By Keeley Blackburn
2nd Mar 2017
Pricing on the current Office Furniture framework agreement has been held since the agreement began in January 2015 however, since the January review meetings the furniture suppliers have been seeking pricing increases in light of the volatile exchange rates since the EU referendum result. Below is detail of approved price increases from EFG, Senator and Broadstock; all of which are supported by evidence justifying the proposed increases.
NWUPC have agreed a 5% increase on RRPs with EFG effective from 1st March. EFG initially requested an increase across the board based on the devaluation of the pound against major currencies including the Euro, US Dollar and Swedish Krone.

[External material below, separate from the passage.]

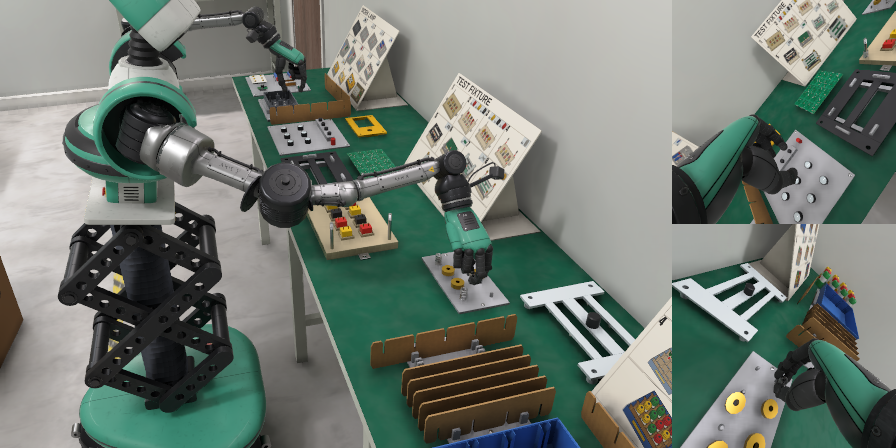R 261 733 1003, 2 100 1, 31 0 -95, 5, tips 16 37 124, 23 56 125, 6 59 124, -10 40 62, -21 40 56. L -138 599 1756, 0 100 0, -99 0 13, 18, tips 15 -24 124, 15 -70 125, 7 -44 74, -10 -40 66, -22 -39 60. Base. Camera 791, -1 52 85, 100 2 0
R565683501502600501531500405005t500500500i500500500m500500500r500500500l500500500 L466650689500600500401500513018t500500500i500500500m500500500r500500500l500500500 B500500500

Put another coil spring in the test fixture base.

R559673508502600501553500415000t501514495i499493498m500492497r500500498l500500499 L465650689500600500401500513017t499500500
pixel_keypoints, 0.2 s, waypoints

They have now decided to absorb the increasing costs for core basket products but will be implementing a 5% increase across non-core products. The price increase stems from increases from within their supply chain well in excess of 5% which are driven by increases in the cost of raw materials. They have been able to absorb some increases through improved logistical efficiencies and through purchasing in Sterling from their Swedish parent company. However, 60% of their output is bought from UK manufacturers and they have seen sweeping price increases from all. Given that their necessity for price increases is driven by a post Brexit currency slide, EFG have indicated that they are open to subsequent price reductions were Sterling to recover sufficiently. The furniture contract will continue to be monitored in line with Foreign Currency Exchange rates.

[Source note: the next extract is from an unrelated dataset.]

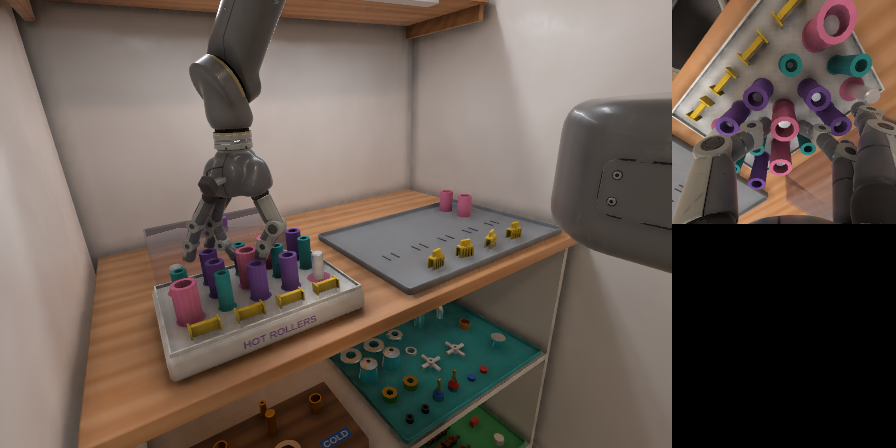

NWUPC have agreed a 4.75% increase in RRPs with Senator for non-core products, effective from 1st March. Pricing for the core basket of goods shall remain the same. The increase is a response to price increases from their supply chain, dating back to June, which has seen increases in some areas well in excess of 10%. Though the increase has largely been triggered by the post Brexit currency slide there are additional industry factors which have put pressure on bought in costs including raw materials shortages, rising energy prices, import tariffs and rising labour costs abroad. Senator have absorbed some rises and have sought to mitigate others through forward buying (though this is restricted by space constraints); using alternative suppliers (although this is an uncompetitive option); or agreeing fixed prices (though there is little commitment beyond 6 months).
NWUPC have agreed a 3% increase in RRPs with Broadstock for non-core products, effective from 1st March. Pricing for the core basket of goods shall remain the same. Again, the increase stems from price adjustments within both their component supply chain and from finished goods supply partners, which have largely taken effect since January, triggered by the post Brexit currency slide. Given that the necessity for the increases has emerged from significant rises within their supply chains, largely emanating from currency fluctuations, the Consortium will continue to monitor foreign currency exchange rates and have emphasised, in accepting these price increases, that any subsequent reductions the suppliers receive will be passed on to member institutions. This will be monitored in line with exchange rates.
NWUPC are currently reviewing proposed price increases. These will be communicated to members when agreed.
No pricing increases have been requested.